In our course on stochastic analysis, we proved the following version of the one-dimensional Itô formula: Let $\{W_t\}_{t\ge 0}$ be a one-dimensional Brownian motion w.r.t. some (right-continuous and complete ("usual conditions")) filtration $\{\mathfrak{F}_t\}_{t\ge 0}$ and let $\{X_t\}_{t\ge 0}$ be an Itô process, i.e. $X_t=X_0+\int_{0}^t K_s ds+\int_0^t H_s dW_s$ where $X_0$ is $\mathfrak{F}_0$-measurable, $K$ and $H$ both are progressively measurable and satisfy the integrability conditions $\int_0^t|K(s)|ds<\infty$ a.s. and $\int_0^t H(s)^2ds<\infty$ a.s. for all $t\ge 0$. Then, if $f:\mathbb{R}\rightarrow\mathbb{R}$ is a $\mathcal{C}^2$-function, we obtain for each $t\ge 0$: $$f(X_t)=f(X_0)+\int_0^t\underbrace{\left[f'(X_s)K_s+\frac{1}{2}f''(X_s)H_s^2\right]}_{(A)}ds+\int_0^t \underbrace{f'(X_s)H_s}_{(B)}dW_s.$$
Now, it was remarked that $\{f(X_t)\}_{t\ge 0}$ is again an Itô process. Why is this the case? How to prove all those integrability and measurability conditions?

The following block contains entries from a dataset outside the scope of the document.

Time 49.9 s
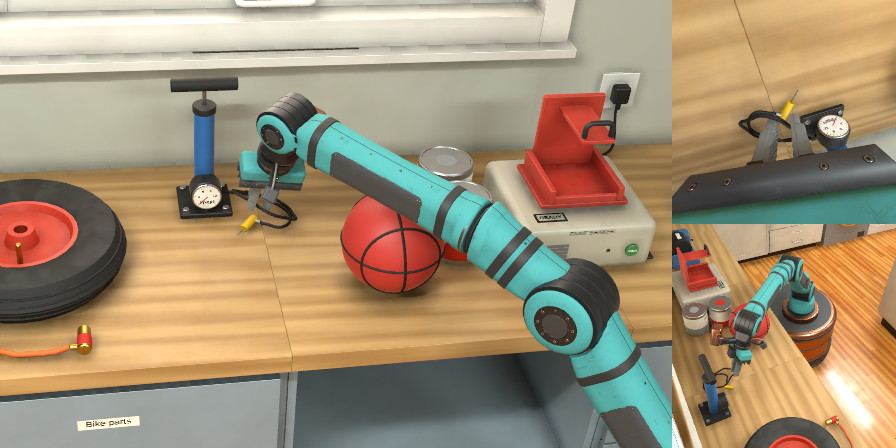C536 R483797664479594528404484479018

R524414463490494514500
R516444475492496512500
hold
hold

EDIT: The relevant integrability conditions are quite obvious to me now as I realized that $X$ is a continuous process. But, I do not see why (A) and (B) are progressively measurable.
Thank you in advance!
Recall two facts on progressive measurability:
Since $(X_t)_{t \geq 0}$ has continuous sample paths, we get that $(X_t)_{t \geq 0}$ is progressively measurable. Consequently, also $(f'(X_t))_{t \geq 0}$ and $(f''(X_t))_{t \geq 0}$ are progressively measurable. As the product/sum of two measurable functions is again measurable, this implies that (A) and (B) are progressively measurable.